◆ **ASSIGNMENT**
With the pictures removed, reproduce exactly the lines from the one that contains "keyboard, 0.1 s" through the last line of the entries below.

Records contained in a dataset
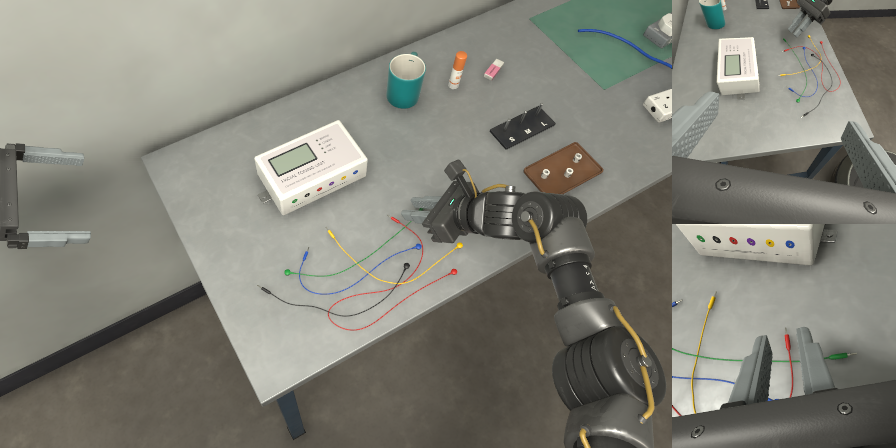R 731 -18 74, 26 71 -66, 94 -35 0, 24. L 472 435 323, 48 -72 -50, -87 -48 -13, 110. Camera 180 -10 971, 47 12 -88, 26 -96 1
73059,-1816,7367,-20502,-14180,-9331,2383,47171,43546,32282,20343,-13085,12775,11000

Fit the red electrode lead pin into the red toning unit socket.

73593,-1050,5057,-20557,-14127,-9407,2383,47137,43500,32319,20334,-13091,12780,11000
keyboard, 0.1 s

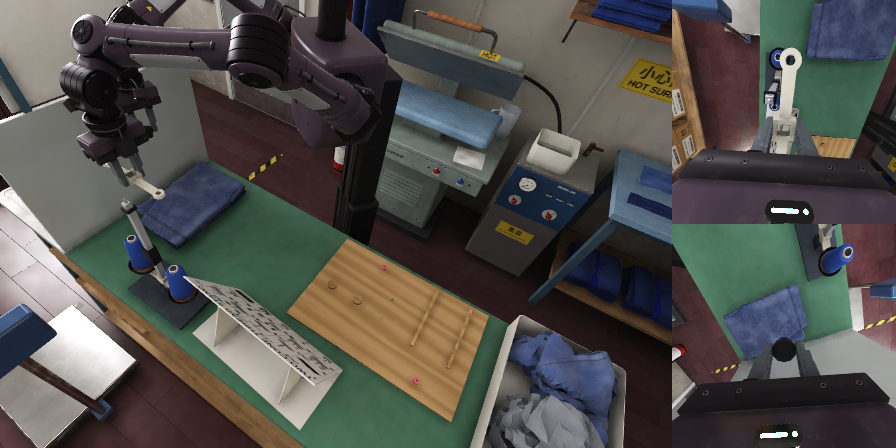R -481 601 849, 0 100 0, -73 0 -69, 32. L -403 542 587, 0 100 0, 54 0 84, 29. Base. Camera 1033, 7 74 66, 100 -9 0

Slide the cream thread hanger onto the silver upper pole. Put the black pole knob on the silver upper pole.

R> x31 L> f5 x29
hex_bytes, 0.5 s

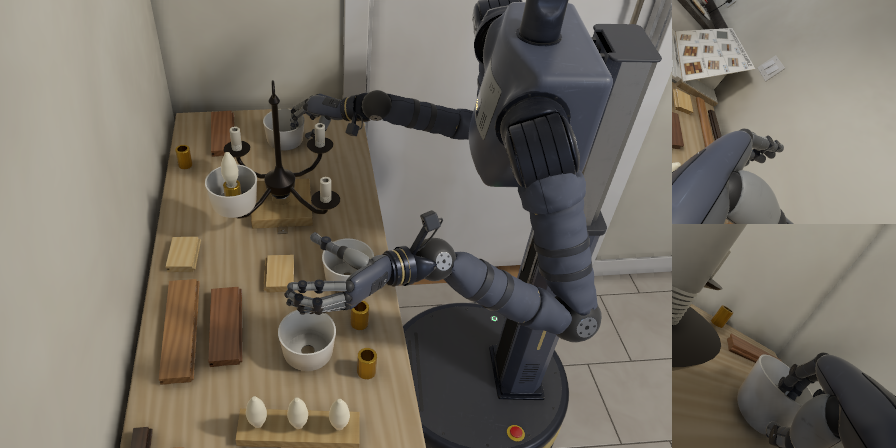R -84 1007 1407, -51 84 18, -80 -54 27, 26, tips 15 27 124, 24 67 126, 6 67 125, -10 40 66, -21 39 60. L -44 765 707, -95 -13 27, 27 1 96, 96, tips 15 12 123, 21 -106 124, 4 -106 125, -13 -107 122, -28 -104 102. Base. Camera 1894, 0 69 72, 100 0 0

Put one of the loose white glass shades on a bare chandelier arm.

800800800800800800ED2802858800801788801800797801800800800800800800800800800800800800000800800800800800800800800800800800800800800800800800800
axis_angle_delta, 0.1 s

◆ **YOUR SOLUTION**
keyboard, 0.1 s

R -481 601 849, 0 100 0, -73 0 -69, 32. L -403 542 587, 0 100 0, 54 0 84, 29. Base. Camera 1033, 7 74 66, 100 -9 0

Slide the cream thread hanger onto the silver upper pole. Put the black pole knob on the silver upper pole.

R> x31 L> f5 x29
hex_bytes, 0.5 s

R -84 1007 1407, -51 84 18, -80 -54 27, 26, tips 15 27 124, 24 67 126, 6 67 125, -10 40 66, -21 39 60. L -44 765 707, -95 -13 27, 27 1 96, 96, tips 15 12 123, 21 -106 124, 4 -106 125, -13 -107 122, -28 -104 102. Base. Camera 1894, 0 69 72, 100 0 0

Put one of the loose white glass shades on a bare chandelier arm.

800800800800800800ED2802858800801788801800797801800800800800800800800800800800800800000800800800800800800800800800800800800800800800800800800
axis_angle_delta, 0.1 s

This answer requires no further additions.